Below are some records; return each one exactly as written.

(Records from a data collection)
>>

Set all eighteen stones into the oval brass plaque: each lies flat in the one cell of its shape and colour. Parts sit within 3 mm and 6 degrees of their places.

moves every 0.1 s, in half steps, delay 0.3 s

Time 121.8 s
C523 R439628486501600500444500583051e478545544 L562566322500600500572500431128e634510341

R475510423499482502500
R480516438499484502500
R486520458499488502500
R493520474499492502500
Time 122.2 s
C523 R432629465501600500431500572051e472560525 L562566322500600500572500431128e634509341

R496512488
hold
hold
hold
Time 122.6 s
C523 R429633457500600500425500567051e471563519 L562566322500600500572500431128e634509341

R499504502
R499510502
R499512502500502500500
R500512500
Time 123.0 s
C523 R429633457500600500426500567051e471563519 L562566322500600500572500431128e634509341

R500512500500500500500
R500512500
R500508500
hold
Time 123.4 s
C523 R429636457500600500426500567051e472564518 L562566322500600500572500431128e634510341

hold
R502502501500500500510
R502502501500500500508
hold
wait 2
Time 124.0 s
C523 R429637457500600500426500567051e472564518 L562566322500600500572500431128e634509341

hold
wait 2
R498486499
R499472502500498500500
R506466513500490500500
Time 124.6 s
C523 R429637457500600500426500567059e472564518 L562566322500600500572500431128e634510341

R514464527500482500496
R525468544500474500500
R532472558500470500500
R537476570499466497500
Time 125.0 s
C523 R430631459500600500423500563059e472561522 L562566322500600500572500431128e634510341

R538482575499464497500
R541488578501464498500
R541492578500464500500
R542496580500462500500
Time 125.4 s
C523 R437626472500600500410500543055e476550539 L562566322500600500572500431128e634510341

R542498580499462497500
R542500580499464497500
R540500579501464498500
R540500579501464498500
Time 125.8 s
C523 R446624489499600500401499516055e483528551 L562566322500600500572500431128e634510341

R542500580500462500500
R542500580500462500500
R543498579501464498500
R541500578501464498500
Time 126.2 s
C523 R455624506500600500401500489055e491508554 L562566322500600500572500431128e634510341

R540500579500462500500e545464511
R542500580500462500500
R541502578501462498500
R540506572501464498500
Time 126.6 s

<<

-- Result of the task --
Set all eighteen stones into the oval brass plaque: each lies flat in the one cell of its shape and colour. Parts sit within 3 mm and 6 degrees of their places.

moves every 0.1 s, in half steps, delay 0.3 s

Time 121.8 s
C523 R439628486501600500444500583051e478545544 L562566322500600500572500431128e634510341

R475510423499482502500
R480516438499484502500
R486520458499488502500
R493520474499492502500
Time 122.2 s
C523 R432629465501600500431500572051e472560525 L562566322500600500572500431128e634509341

R496512488
hold
hold
hold
Time 122.6 s
C523 R429633457500600500425500567051e471563519 L562566322500600500572500431128e634509341

R499504502
R499510502
R499512502500502500500
R500512500
Time 123.0 s
C523 R429633457500600500426500567051e471563519 L562566322500600500572500431128e634509341

R500512500500500500500
R500512500
R500508500
hold
Time 123.4 s
C523 R429636457500600500426500567051e472564518 L562566322500600500572500431128e634510341

hold
R502502501500500500510
R502502501500500500508
hold
wait 2
Time 124.0 s
C523 R429637457500600500426500567051e472564518 L562566322500600500572500431128e634509341

hold
wait 2
R498486499
R499472502500498500500
R506466513500490500500
Time 124.6 s
C523 R429637457500600500426500567059e472564518 L562566322500600500572500431128e634510341

R514464527500482500496
R525468544500474500500
R532472558500470500500
R537476570499466497500
Time 125.0 s
C523 R430631459500600500423500563059e472561522 L562566322500600500572500431128e634510341

R538482575499464497500
R541488578501464498500
R541492578500464500500
R542496580500462500500
Time 125.4 s
C523 R437626472500600500410500543055e476550539 L562566322500600500572500431128e634510341

R542498580499462497500
R542500580499464497500
R540500579501464498500
R540500579501464498500
Time 125.8 s
C523 R446624489499600500401499516055e483528551 L562566322500600500572500431128e634510341

R542500580500462500500
R542500580500462500500
R543498579501464498500
R541500578501464498500
Time 126.2 s
C523 R455624506500600500401500489055e491508554 L562566322500600500572500431128e634510341

R540500579500462500500e545464511
R542500580500462500500
R541502578501462498500
R540506572501464498500
Time 126.6 s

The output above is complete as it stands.